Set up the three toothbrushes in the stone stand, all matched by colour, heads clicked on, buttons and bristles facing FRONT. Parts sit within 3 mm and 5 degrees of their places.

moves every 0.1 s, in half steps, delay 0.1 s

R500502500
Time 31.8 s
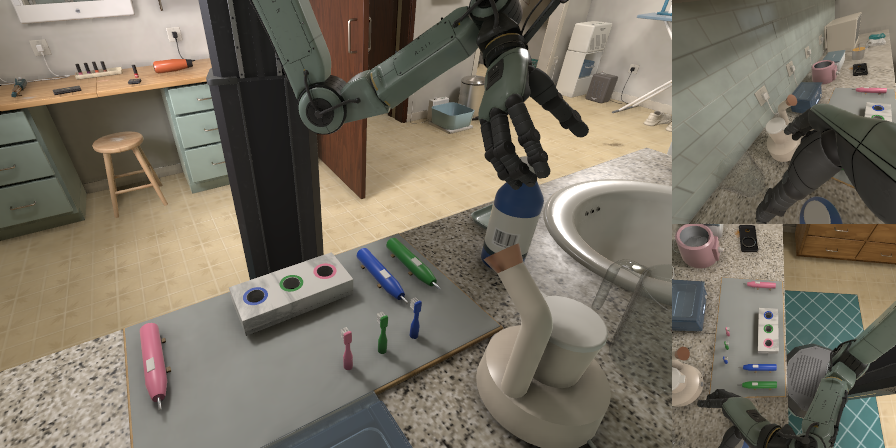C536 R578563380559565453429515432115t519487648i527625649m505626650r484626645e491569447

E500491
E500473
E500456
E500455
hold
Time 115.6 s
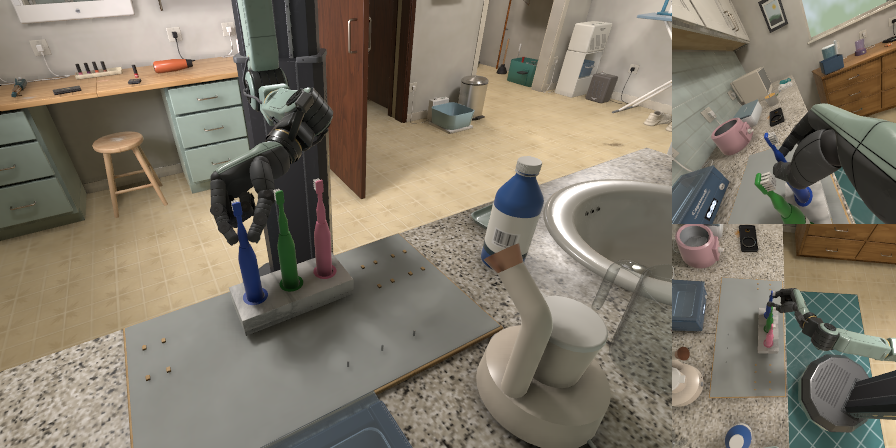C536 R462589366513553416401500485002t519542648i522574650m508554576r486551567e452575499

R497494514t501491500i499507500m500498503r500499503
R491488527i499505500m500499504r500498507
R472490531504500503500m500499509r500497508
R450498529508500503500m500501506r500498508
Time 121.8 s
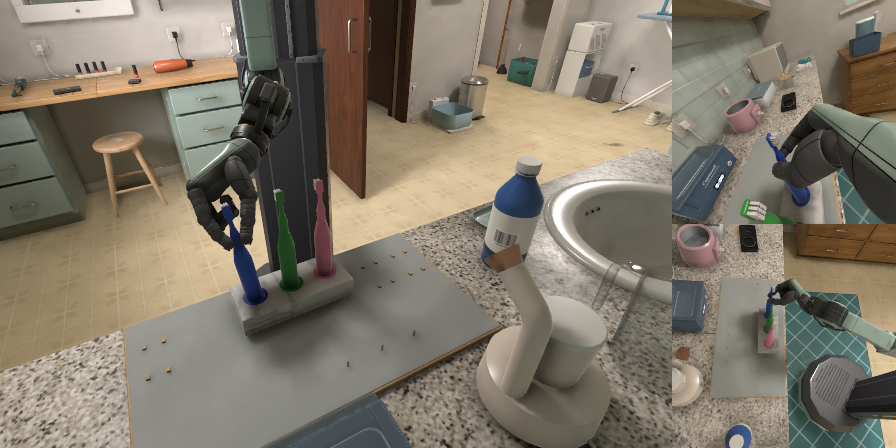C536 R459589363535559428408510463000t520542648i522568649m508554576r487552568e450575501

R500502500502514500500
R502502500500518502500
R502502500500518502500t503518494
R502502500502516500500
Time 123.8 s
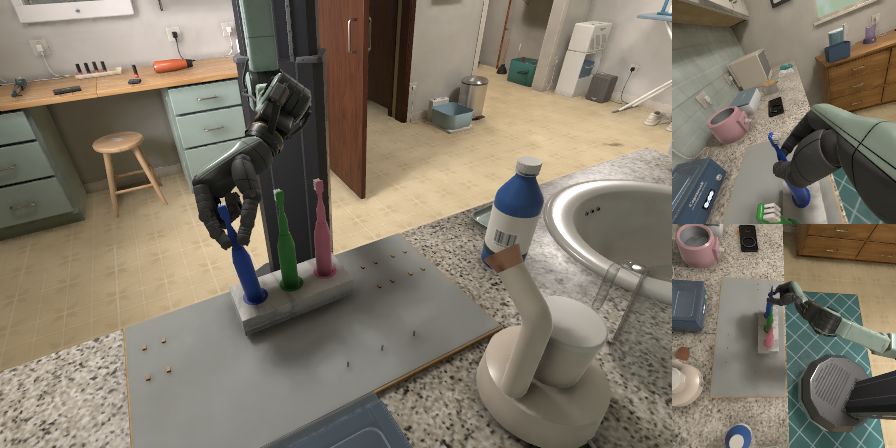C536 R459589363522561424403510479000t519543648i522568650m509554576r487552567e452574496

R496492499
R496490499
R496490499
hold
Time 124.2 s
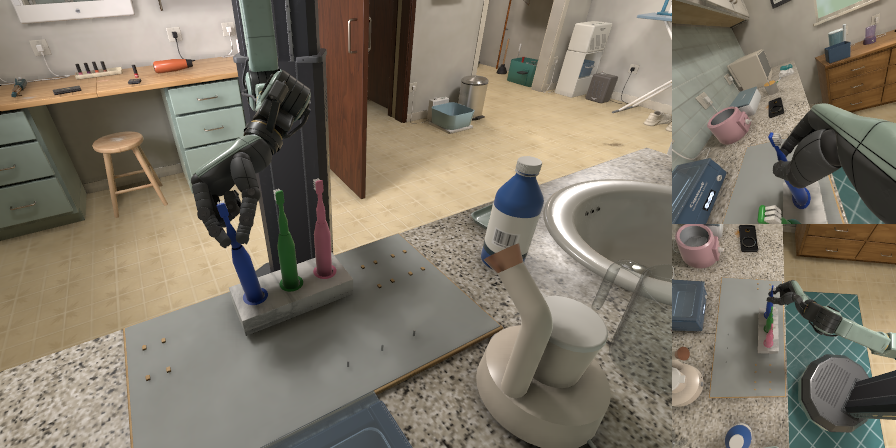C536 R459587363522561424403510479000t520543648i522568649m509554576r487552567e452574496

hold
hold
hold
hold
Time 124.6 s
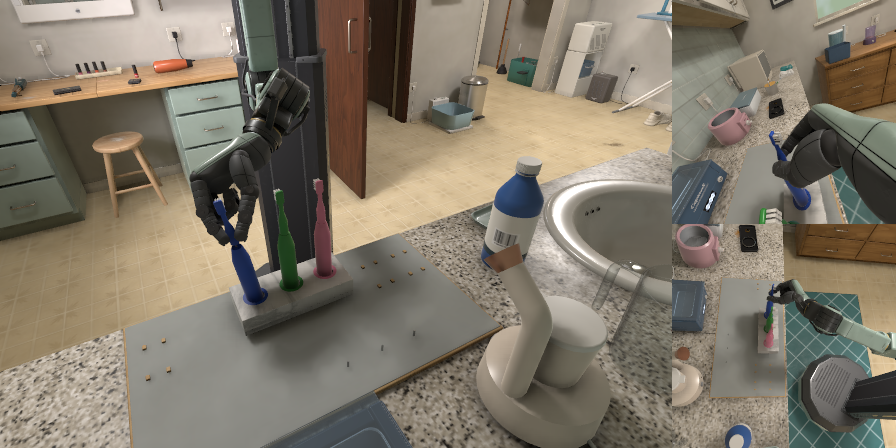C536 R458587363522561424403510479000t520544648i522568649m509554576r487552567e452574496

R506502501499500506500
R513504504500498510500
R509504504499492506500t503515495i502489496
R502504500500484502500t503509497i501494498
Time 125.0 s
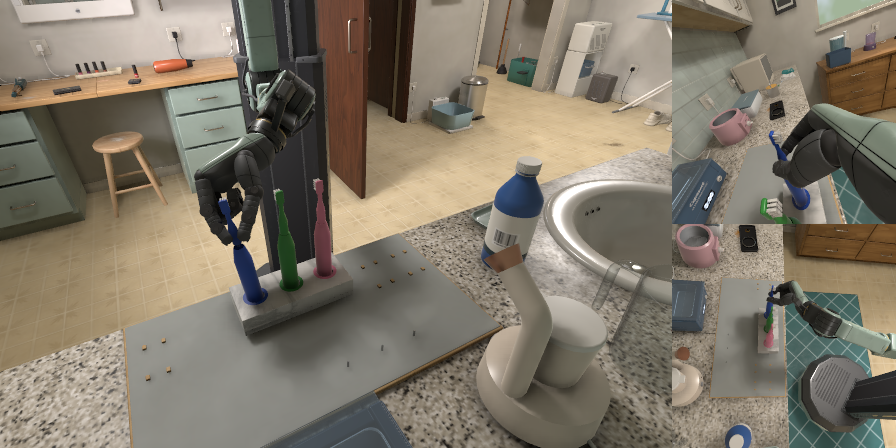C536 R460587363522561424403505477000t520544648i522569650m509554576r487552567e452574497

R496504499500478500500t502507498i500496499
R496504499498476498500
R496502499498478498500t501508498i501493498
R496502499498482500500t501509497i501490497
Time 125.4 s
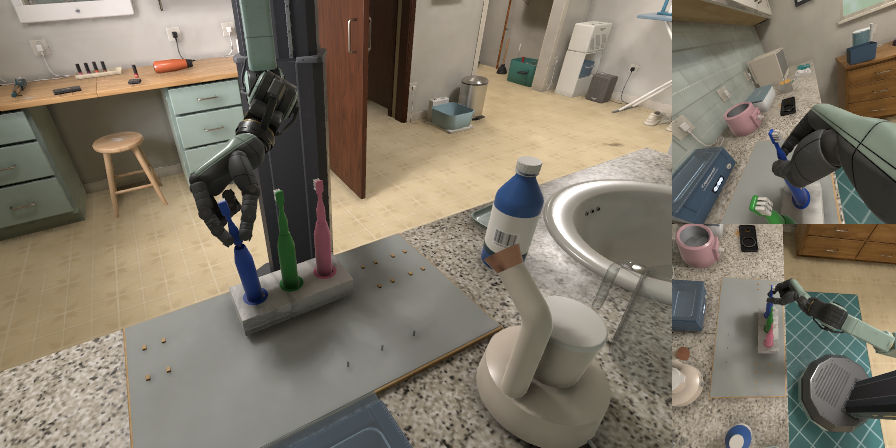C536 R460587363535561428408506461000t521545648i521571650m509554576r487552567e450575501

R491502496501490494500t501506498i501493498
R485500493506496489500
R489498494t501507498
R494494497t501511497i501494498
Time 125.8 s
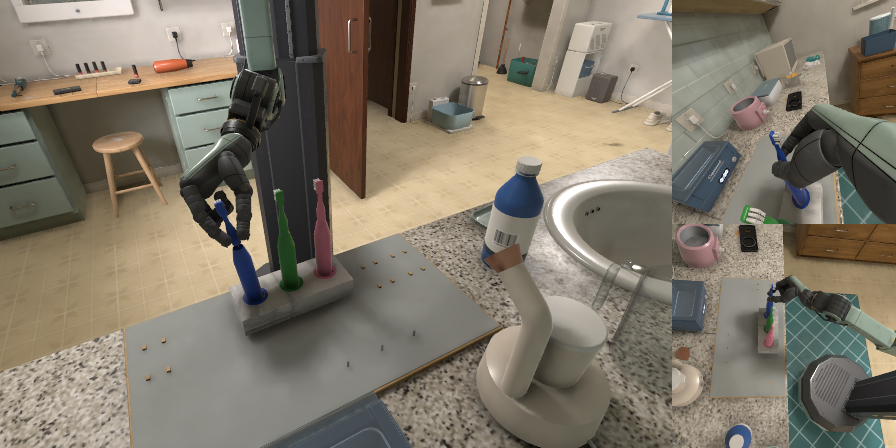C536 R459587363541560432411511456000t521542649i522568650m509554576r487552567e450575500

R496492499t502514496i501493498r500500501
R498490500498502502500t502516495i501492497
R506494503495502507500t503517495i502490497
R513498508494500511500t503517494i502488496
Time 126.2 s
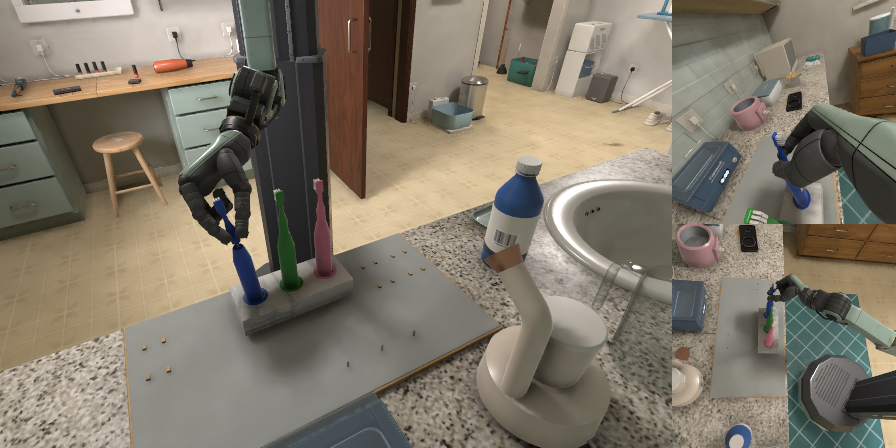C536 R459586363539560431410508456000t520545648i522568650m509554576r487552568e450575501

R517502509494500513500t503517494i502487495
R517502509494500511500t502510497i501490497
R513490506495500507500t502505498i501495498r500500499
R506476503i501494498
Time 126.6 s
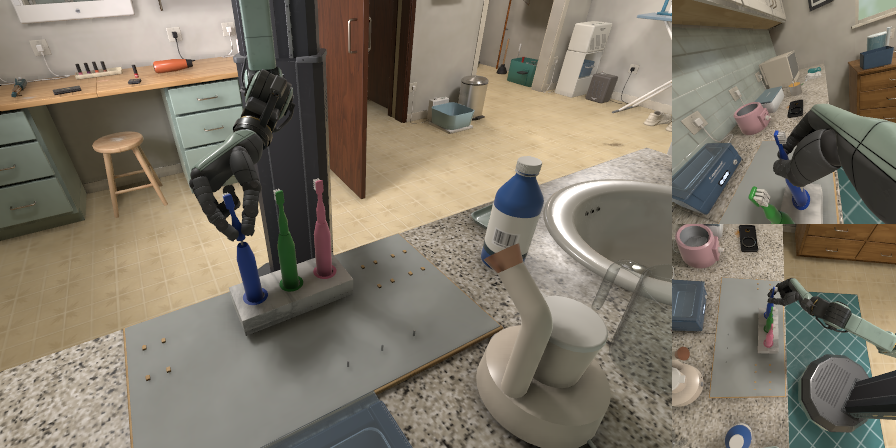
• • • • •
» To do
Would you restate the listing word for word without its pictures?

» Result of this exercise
Set up the three toothbrushes in the stone stand, all matched by colour, heads clicked on, buttons and bristles facing FRONT. Parts sit within 3 mm and 5 degrees of their places.

moves every 0.1 s, in half steps, delay 0.1 s

R500502500
Time 31.8 s
C536 R578563380559565453429515432115t519487648i527625649m505626650r484626645e491569447

E500491
E500473
E500456
E500455
hold
Time 115.6 s
C536 R462589366513553416401500485002t519542648i522574650m508554576r486551567e452575499

R497494514t501491500i499507500m500498503r500499503
R491488527i499505500m500499504r500498507
R472490531504500503500m500499509r500497508
R450498529508500503500m500501506r500498508
Time 121.8 s
C536 R459589363535559428408510463000t520542648i522568649m508554576r487552568e450575501

R500502500502514500500
R502502500500518502500
R502502500500518502500t503518494
R502502500502516500500
Time 123.8 s
C536 R459589363522561424403510479000t519543648i522568650m509554576r487552567e452574496

R496492499
R496490499
R496490499
hold
Time 124.2 s
C536 R459587363522561424403510479000t520543648i522568649m509554576r487552567e452574496

hold
hold
hold
hold
Time 124.6 s
C536 R458587363522561424403510479000t520544648i522568649m509554576r487552567e452574496

R506502501499500506500
R513504504500498510500
R509504504499492506500t503515495i502489496
R502504500500484502500t503509497i501494498
Time 125.0 s
C536 R460587363522561424403505477000t520544648i522569650m509554576r487552567e452574497

R496504499500478500500t502507498i500496499
R496504499498476498500
R496502499498478498500t501508498i501493498
R496502499498482500500t501509497i501490497
Time 125.4 s
C536 R460587363535561428408506461000t521545648i521571650m509554576r487552567e450575501

R491502496501490494500t501506498i501493498
R485500493506496489500
R489498494t501507498
R494494497t501511497i501494498
Time 125.8 s
C536 R459587363541560432411511456000t521542649i522568650m509554576r487552567e450575500

R496492499t502514496i501493498r500500501
R498490500498502502500t502516495i501492497
R506494503495502507500t503517495i502490497
R513498508494500511500t503517494i502488496
Time 126.2 s
C536 R459586363539560431410508456000t520545648i522568650m509554576r487552568e450575501

R517502509494500513500t503517494i502487495
R517502509494500511500t502510497i501490497
R513490506495500507500t502505498i501495498r500500499
R506476503i501494498
Time 126.6 s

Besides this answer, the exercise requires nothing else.